“Wo bitte geht’s zu Gott? fragte das kleine Ferkel”, so lautet der Titel eines Kinderbuchs, das ich gerne meinen Enkelkindern schenken würde. Das Problem ist, ich habe noch keine solchen und vielleicht darf ich das auch nicht mehr. Die deutsche Bundesprüfstelle für jungendgefährdende Medien hat sich am Donnerstag nämlich mit dem Büchlein auseinandergesetzt. Die Bundes-Familienministerin stellte den Antrag, das religionskritische Buch auf den Index zu setzen. Das Buch sei antisemitisch und sozialethisch desorientierend. Werden meine zukünftigen Enkel ohne dieses harmlose Büchlein aufwachsen müssen?…
Das ist zur Zeit nicht klar, da der Abgabetermin dieser Kolumne früher war, was keine Rolle spielt. Die Ferkelei ist nicht rückgängig zu machen. Auch wenn die deutschen Wächter über die Kinderseele hoffentlich den letzten Funken Verstand benutzen, ist intellektueller Schaden angerichtet. Zudem ist noch eine Strafanzeige vom Bistum Rottenburg-Stuttgart gegen das Ferkel-Buch hängig. Das Bistum hat sich vor allem darüber aufgeregt, dass im Büchlein katholische Christen als „Menschenfresser“ tituliert werden. Das kleine Ferkel sagt nämlich zu seinem Freund dem Igel: “Wenn die schon den Sohn vom Herrn Gott verspeisen, wer weiss, was die kleinen Igeln und Ferkeln antun…” Das Bistum findet, der Tatbestand der Beleidigung sei erfüllt, schliesslich gehe es um Transsubstantiation. Mich haben Hostien auch immer ein wenig geekelt. Ich habe mich gewundert, wie Fleisch und Blut in eine fade, farblos Oblate hinein gelangt. Die Transsubstantiation wurde später noch suspekter, da dem Messdiener auffiel, dass die Herstellung von göttlichem Blut wesentlich mehr Wein als Wasser benötigte. Halten wir fest, die Bibel und Kinderbücher taugen beide offensichtlich nicht dazu, komplexe theologische Erkenntnisse zu erläutern. Vielleicht sind einige Erwachsene zu alt, um Kinderbücher zu lesen, und einige Kinder zu jung, um die Bibel zu lesen?

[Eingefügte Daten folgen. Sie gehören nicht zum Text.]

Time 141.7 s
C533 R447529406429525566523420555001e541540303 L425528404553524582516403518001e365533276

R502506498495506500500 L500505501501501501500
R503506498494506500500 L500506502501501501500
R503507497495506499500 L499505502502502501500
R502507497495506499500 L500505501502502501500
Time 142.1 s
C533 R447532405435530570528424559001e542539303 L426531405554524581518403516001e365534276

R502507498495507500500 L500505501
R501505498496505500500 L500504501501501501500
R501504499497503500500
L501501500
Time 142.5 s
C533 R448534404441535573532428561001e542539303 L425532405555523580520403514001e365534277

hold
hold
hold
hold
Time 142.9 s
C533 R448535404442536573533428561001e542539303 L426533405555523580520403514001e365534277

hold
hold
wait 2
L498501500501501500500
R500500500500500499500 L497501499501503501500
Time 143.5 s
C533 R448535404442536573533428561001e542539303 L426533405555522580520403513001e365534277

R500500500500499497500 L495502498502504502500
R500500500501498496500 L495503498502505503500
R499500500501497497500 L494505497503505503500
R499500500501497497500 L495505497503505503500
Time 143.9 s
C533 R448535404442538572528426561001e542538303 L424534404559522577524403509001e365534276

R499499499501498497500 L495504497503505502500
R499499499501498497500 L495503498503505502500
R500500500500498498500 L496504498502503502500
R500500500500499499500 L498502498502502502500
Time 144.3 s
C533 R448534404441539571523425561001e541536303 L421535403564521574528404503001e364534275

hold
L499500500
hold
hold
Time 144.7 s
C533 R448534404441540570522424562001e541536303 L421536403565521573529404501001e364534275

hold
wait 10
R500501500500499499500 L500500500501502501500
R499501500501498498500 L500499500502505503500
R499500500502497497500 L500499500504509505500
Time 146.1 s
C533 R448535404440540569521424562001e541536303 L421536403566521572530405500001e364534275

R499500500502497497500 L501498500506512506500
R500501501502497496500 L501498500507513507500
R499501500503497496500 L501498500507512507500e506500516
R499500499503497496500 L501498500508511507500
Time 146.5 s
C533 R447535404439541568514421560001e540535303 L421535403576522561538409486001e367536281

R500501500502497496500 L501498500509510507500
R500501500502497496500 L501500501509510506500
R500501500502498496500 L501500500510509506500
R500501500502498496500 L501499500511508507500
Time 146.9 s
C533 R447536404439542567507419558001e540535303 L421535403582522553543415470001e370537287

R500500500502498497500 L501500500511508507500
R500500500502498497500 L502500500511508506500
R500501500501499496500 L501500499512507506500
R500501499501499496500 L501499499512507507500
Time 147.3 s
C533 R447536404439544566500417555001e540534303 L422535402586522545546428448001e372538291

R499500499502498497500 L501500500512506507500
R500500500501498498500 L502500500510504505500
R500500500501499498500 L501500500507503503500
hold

Der bundesministerielle Indizierungsantrag basiert auf einem Paragraphen wonach Medien Jugend gefährdend sind, wenn sie unsittlich sind, verrohend wirken und zu Gewalttätigkeit, Verbrechen oder Rassenhass anreizen. Ich habe das Kinderbuch gelesen, ohne dass dieser Eindruck entstanden wäre. Das erste Buch, das mir allerdings zu diesem Paragraphen spontan einfällt, ist die Bibel. Ich finde es unsittlich, wenn Väter beschrieben werden, die ihre Kinder abschlachten. Vieles was mir so einfällt, was Moses, vom Berge hinunter steigend, sah, könnte auf Kinder möglicherweise verrohend wirken. Nie würde ich meinen Enkeln vorlesen, dass Lot zwei Engel vor einer Vergewaltigung rettete indem er seine jungfräulichen Töchter dem Pöbel überliess. Die Gewalttätigkeiten in der Bibel, angefangen vom Brudermord bis zum Kreuzigung, werden nicht nur gedruckt, sondern hängen in manchen Familien über dem Esstisch. Es gibt schliesslich genügend Zeitgenossen, die der Ansicht sind, der Judenhass könnte etwas mit Judas dem Verräter zu tun haben und der irrigen Ansicht, die Juden hätten den Propheten der Christen getötet. Trotzdem erinnere ich mich, dass mir dieses Buch in zartem Alter als Bettlektüre empfohlen wurde. Allerdings habe ich bis heute keinen Antrag zur Indizierung der Bibel gefunden.
Also unabhängig davon, ob das gottlose Kinderbüchlein nun auf die Liste gesetzt ist oder nicht, bleibt die Frage, ob sich über etwas lustig machen ein höher einzustufendes Recht ist, als die beleidigte Wurst zu spielen? Es stimmt, in diesem Kinderbuch sind die Monotheisten nicht respektvoll gezeichnet. Den Atheisten muss man aber zu Gute halten, dass sie bis anhin keinen Respekt verlangt haben. Menschen die an das Irrationale glauben, haben Toleranz verdient, die Frage ist, ob sie auch Respekt verdient haben? Toleranz und Respekt sollten nicht verwechselt werden: Wer Respekt will, will auch Macht. Gehört die Macht in den Schoss der Irrationalität?
Erschienen in der NZZ am Sonntag am 09. März 2008.